Last Friday, I got a call from the alarm company that our alarm was going off and the police had been dispatched. Awesome, I thought. We’d been having problems with our alarm for a few weeks. One Sunday night in September, we even had a high-pitched noise coming out of it, but were able to turn it off without any more problems. I put calling the alarm company on my to-do list, but never really got around to it. So on Friday, I raced home the 40 miles to check and make sure everything was okay. And thankfully it was.
Fast forward to last night, as I took Maddie on her final walk of the night. Suddenly, I heard an alarm going off. At 11:30pm. In my extremely quiet neighborhood. I knew it was mine. It couldn’t possibly be anyone else’s. Just not possible. So I ran back to the house, dragging Maddie, because she’s not really “into” running and I didn’t think to stop and pick her up. I ran in the front door, screaming at Erajh as to why he had not bothered to turn off the alarm. I proceeded to the key pad and punched in our code, only to find that the sound would not stop.
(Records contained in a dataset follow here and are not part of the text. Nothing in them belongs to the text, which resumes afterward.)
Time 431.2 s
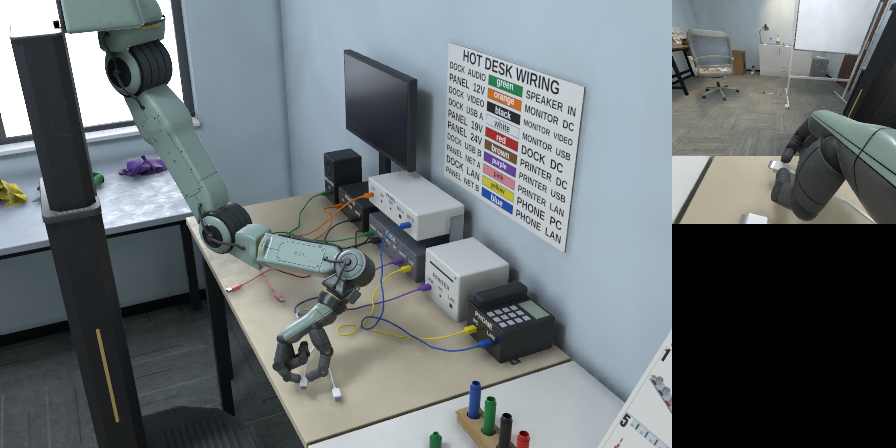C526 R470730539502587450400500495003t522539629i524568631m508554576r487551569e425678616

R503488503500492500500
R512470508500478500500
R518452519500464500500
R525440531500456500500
At that point, I looked over to see Erajh was standing under the fire alarm with a long stick. “It’s the fire alarm, Genius”, he responded. Hmm…so it was. The alarm code wasn’t going to work here.
He proceeded to poke at the fire alarm with a stick, much the way people poke at sleeping animals in cartoons, while I encouraged him to hit the fire alarm like a pinata. I mean, we have more, right? Thankfully, I stopped encouraging it before he took me up on my suggestion. I then got a ladder from the garage and we dismantled the fire alarm, to find the original battery inside. We checked to make sure all the other fire alarms were working, and headed off to bed.
Around 45 minutes later, and out of absolutely no where, my husband says, “Maybe there is a fire in the house. Did you check Greenleigh’s room? It’s strange that she didn’t wake up with that alarm going off.” Um, what? That’s impossible. It was 45 minutes ago. But still, it was odd that she hadn’t gotten up.
So we went from room to room sniffing for smoke and differing on whether we could in fact smell smoke (Erajh is firmly convinced that Greenleigh is smoking cigarettes in her room). About 5 minutes later Erajh turns to me and says, “Oh, I guess there’s no fire. We’re probably fine”. And within 30 seconds of falling back in bed, he was dead asleep and snoring. I, on the other hand, slept with my eyes open. Sniffing for smoke. Sure that there was a slow burning fire in the house that no other fire alarm could pick up.
“Figuring out what is wrong with the fire alarm” is now on the list. Hopefully, I’ll get to it sooner than I addressed the alarm issue.